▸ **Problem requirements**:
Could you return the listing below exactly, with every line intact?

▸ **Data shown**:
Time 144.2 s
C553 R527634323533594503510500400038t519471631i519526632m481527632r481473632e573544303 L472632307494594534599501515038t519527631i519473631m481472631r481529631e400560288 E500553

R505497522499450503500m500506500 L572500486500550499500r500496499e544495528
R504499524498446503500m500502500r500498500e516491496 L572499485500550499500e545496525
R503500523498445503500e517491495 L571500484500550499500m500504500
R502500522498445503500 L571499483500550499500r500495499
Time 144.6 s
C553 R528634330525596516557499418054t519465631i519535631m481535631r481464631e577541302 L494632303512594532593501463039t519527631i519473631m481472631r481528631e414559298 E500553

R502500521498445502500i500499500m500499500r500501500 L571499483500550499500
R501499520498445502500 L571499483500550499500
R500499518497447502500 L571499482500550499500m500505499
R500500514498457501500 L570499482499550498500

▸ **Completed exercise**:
Time 144.2 s
C553 R527634323533594503510500400038t519471631i519526632m481527632r481473632e573544303 L472632307494594534599501515038t519527631i519473631m481472631r481529631e400560288 E500553

R505497522499450503500m500506500 L572500486500550499500r500496499e544495528
R504499524498446503500m500502500r500498500e516491496 L572499485500550499500e545496525
R503500523498445503500e517491495 L571500484500550499500m500504500
R502500522498445503500 L571499483500550499500r500495499
Time 144.6 s
C553 R528634330525596516557499418054t519465631i519535631m481535631r481464631e577541302 L494632303512594532593501463039t519527631i519473631m481472631r481528631e414559298 E500553

R502500521498445502500i500499500m500499500r500501500 L571499483500550499500
R501499520498445502500 L571499483500550499500
R500499518497447502500 L571499482500550499500m500505499
R500500514498457501500 L570499482499550498500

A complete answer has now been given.